Ignorance not bliss


By Bart Chilton

McClatchy-Tribune

Another megabank has reached a humongous settlement. It involves smoke, mirrors and sneaky backroom dealings with potentially dangerous world economic impacts. Barclays settled with the Commodity Futures Trading Commission and others for a cool $454 million for doing some things that, well, just weren’t cool.

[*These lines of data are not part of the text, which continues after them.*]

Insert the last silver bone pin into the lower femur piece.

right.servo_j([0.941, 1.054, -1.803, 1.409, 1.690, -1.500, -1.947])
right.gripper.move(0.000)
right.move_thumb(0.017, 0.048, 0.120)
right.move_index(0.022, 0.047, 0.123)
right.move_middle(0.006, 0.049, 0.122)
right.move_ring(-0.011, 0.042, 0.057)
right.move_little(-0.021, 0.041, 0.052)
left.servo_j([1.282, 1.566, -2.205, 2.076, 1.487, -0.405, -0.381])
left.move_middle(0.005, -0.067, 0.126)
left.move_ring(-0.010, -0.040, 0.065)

The settlement indicates that Barclays sought to manipulate interest rates that affect consumers relating to mortgages, car loans, credit cards — even student loans. Sounding like gobbledygook, the London Interbank Offered Rate (Libor) is the average interest rate large banks charge when lending to other banks. Most financial institutions, mortgage lenders and credit card agencies rely upon it. Barclays sought to sway the rate to its advantage by falsely reporting numbers, thus attempting to skew the average.

What is big?

There are other reasons the settlement is important. We often hear about “big banks,” but what is big? In Barclays’ case, it’s about 50 million customers in 50 countries and assets of more than $2 trillion. That’s gigantic. And remember, there are even bigger banks. Despite those astonishing numbers, big isn’t the prevailing problem in this instance. The alarm is placing the banks’ interests ahead of their own customers.

‘Sure winners’

Barclays sought to gain an advantage for the bank. That’s not wrong unless it breaks the law or hurts customers. Other megabanks have been in trouble for this in a little different way. Goldman Sachs and Citibank each created innovative investments that some would have called “sure winners” and marketed them hard to their customers. The problem was: they were “fake-out” funds. These megabanks actually took the other side of the investment — which (surprise surprise) turned out to be the winning side.

The U.S. financial reform law passed two years ago sought to put the brakes on exactly this type of proprietary trading with something called the Volcker Rule. Under it, megabanks would have to be banks again—not hedge funds — and focus on their customers instead of gaming against them or gambling with their money. The problem now: the megabanks continue to aggressively oppose it, and regulators haven’t implemented it. Applying a strong version of Volcker could have stymied Barclays’ scheme, Goldman’s ruse and Citibank’s ploy.

The banks are making the case for Volcker’s immediate implementation.

Bart Chilton is a commissioner on the U.S. Commodity Futures Trading Commission and the author of Ponzimonium: How Scam Artists Are Ripping Off America. Distributed by MCT Information Services.